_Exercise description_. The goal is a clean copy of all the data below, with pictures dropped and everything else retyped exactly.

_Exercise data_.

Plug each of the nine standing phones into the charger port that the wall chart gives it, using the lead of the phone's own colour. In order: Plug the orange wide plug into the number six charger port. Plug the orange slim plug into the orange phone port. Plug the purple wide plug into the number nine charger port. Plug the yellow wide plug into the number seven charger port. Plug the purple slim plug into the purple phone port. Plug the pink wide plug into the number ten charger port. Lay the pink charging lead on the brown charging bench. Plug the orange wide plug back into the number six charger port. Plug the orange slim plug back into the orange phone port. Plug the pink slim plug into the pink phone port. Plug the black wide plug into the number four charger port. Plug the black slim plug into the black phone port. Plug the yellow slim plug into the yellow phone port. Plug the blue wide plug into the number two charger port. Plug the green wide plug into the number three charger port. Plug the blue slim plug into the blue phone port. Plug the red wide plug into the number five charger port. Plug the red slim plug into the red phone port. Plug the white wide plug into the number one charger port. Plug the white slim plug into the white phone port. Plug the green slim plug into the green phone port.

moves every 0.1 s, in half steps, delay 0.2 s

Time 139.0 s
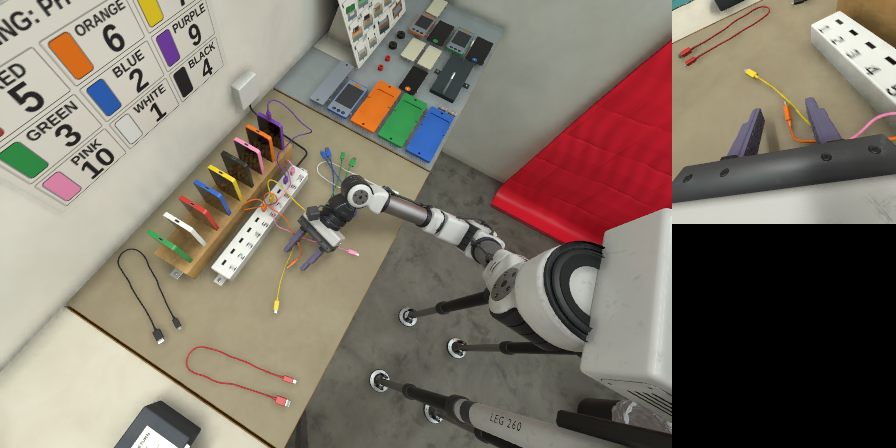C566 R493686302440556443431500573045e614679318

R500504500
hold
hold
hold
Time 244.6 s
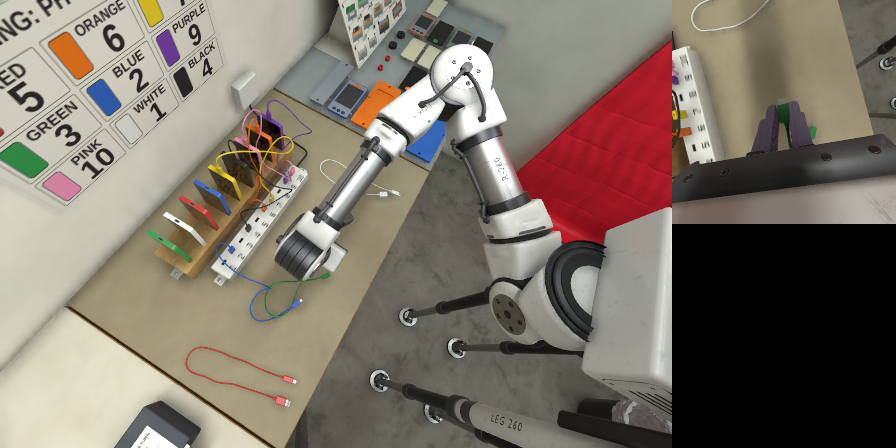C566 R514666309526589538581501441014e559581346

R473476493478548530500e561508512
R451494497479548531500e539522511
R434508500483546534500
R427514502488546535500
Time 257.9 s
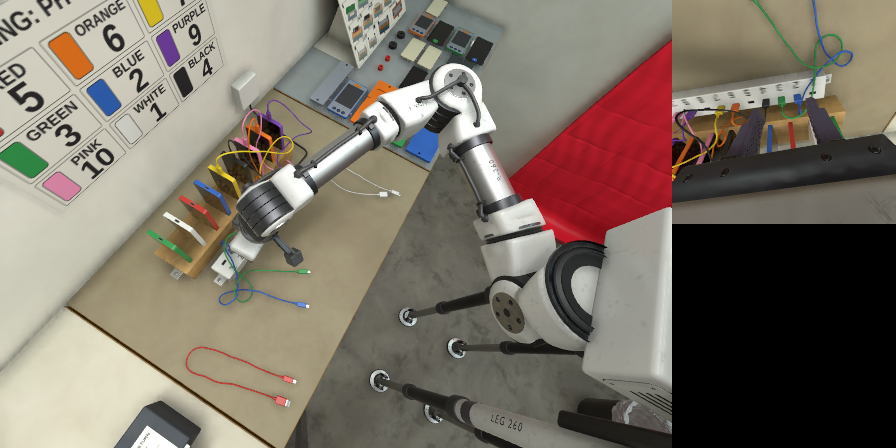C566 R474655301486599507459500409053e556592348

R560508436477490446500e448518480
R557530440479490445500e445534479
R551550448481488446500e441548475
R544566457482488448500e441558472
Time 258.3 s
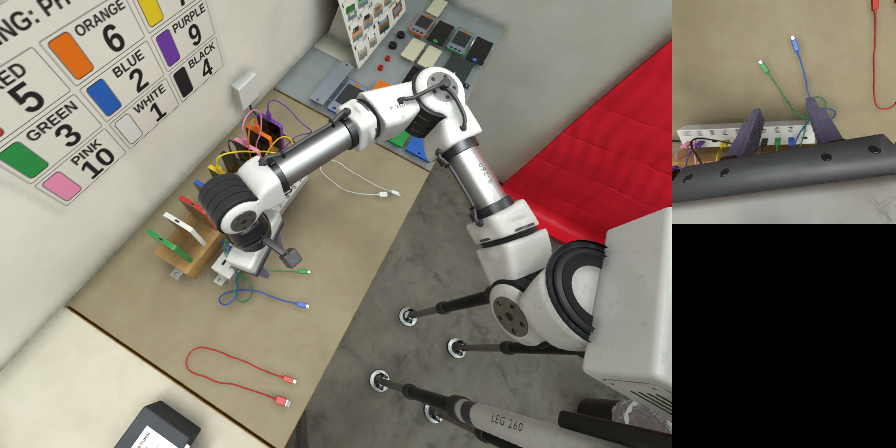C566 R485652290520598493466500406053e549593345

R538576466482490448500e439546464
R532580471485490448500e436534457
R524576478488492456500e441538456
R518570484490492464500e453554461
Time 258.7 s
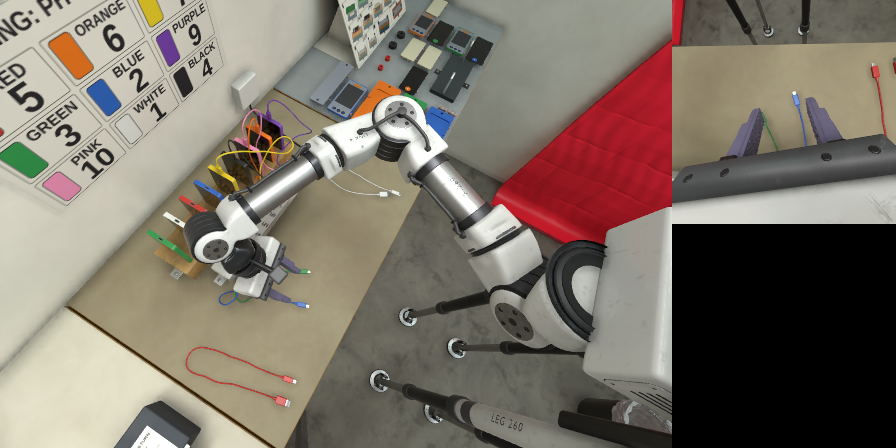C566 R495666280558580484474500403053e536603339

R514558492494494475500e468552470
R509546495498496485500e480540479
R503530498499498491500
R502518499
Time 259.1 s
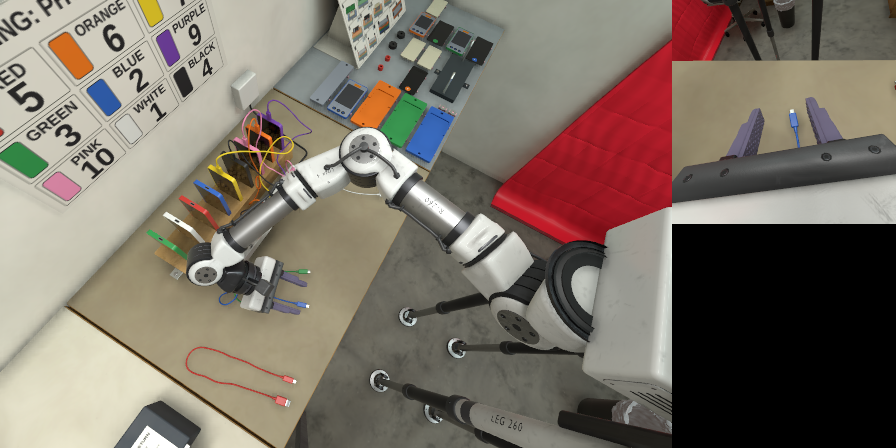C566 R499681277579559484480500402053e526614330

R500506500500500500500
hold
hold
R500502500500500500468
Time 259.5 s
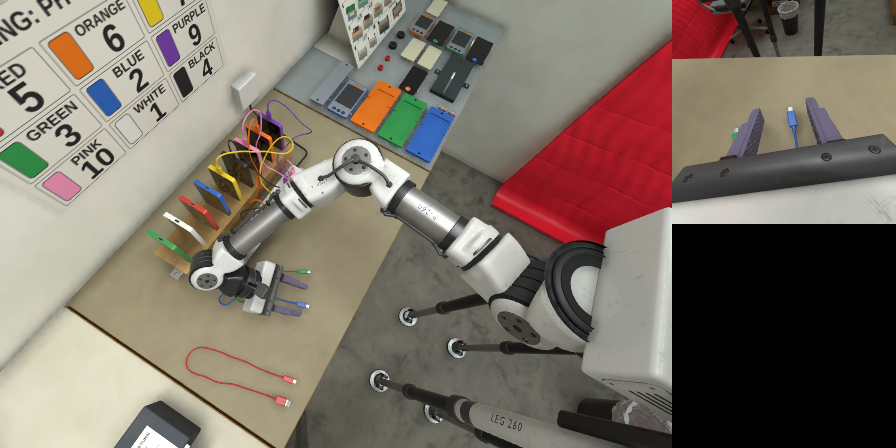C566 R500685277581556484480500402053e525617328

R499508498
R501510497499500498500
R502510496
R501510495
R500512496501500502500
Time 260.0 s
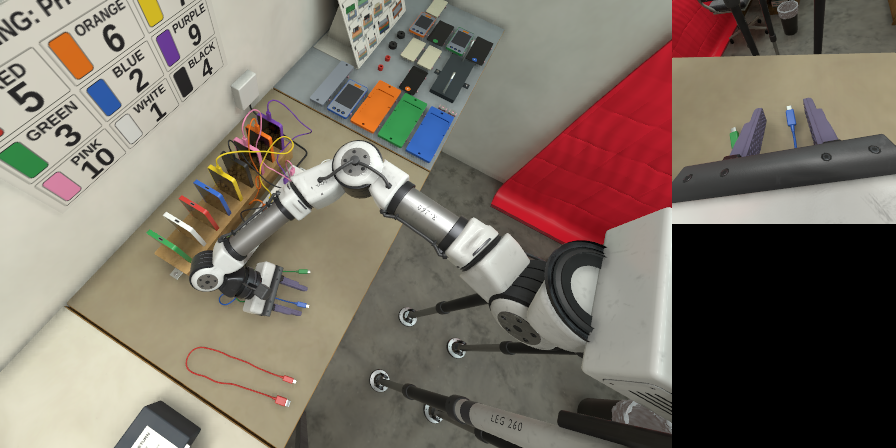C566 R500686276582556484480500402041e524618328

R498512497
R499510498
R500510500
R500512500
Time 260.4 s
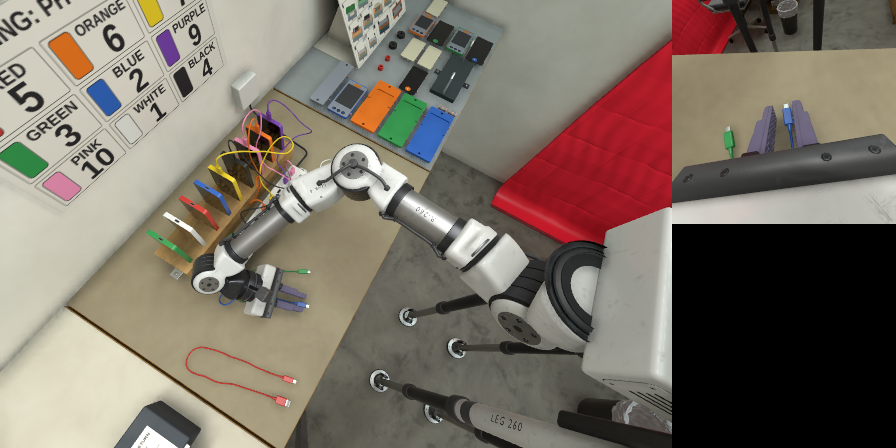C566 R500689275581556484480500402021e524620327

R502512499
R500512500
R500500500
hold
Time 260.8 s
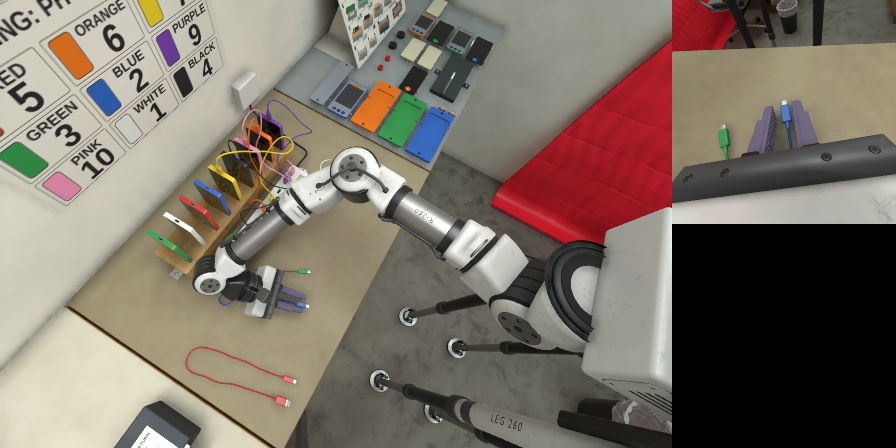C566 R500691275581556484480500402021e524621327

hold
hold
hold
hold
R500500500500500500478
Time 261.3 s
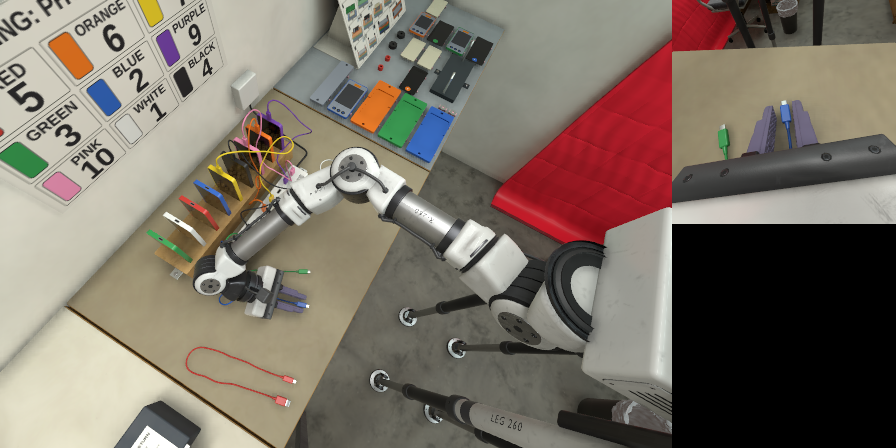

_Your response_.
Plug each of the nine standing phones into the charger port that the wall chart gives it, using the lead of the phone's own colour. In order: Plug the orange wide plug into the number six charger port. Plug the orange slim plug into the orange phone port. Plug the purple wide plug into the number nine charger port. Plug the yellow wide plug into the number seven charger port. Plug the purple slim plug into the purple phone port. Plug the pink wide plug into the number ten charger port. Lay the pink charging lead on the brown charging bench. Plug the orange wide plug back into the number six charger port. Plug the orange slim plug back into the orange phone port. Plug the pink slim plug into the pink phone port. Plug the black wide plug into the number four charger port. Plug the black slim plug into the black phone port. Plug the yellow slim plug into the yellow phone port. Plug the blue wide plug into the number two charger port. Plug the green wide plug into the number three charger port. Plug the blue slim plug into the blue phone port. Plug the red wide plug into the number five charger port. Plug the red slim plug into the red phone port. Plug the white wide plug into the number one charger port. Plug the white slim plug into the white phone port. Plug the green slim plug into the green phone port.

moves every 0.1 s, in half steps, delay 0.2 s

Time 139.0 s
C566 R493686302440556443431500573045e614679318

R500504500
hold
hold
hold
Time 244.6 s
C566 R514666309526589538581501441014e559581346

R473476493478548530500e561508512
R451494497479548531500e539522511
R434508500483546534500
R427514502488546535500
Time 257.9 s
C566 R474655301486599507459500409053e556592348

R560508436477490446500e448518480
R557530440479490445500e445534479
R551550448481488446500e441548475
R544566457482488448500e441558472
Time 258.3 s
C566 R485652290520598493466500406053e549593345

R538576466482490448500e439546464
R532580471485490448500e436534457
R524576478488492456500e441538456
R518570484490492464500e453554461
Time 258.7 s
C566 R495666280558580484474500403053e536603339

R514558492494494475500e468552470
R509546495498496485500e480540479
R503530498499498491500
R502518499
Time 259.1 s
C566 R499681277579559484480500402053e526614330

R500506500500500500500
hold
hold
R500502500500500500468
Time 259.5 s
C566 R500685277581556484480500402053e525617328

R499508498
R501510497499500498500
R502510496
R501510495
R500512496501500502500
Time 260.0 s
C566 R500686276582556484480500402041e524618328

R498512497
R499510498
R500510500
R500512500
Time 260.4 s
C566 R500689275581556484480500402021e524620327

R502512499
R500512500
R500500500
hold
Time 260.8 s
C566 R500691275581556484480500402021e524621327

hold
hold
hold
hold
R500500500500500500478
Time 261.3 s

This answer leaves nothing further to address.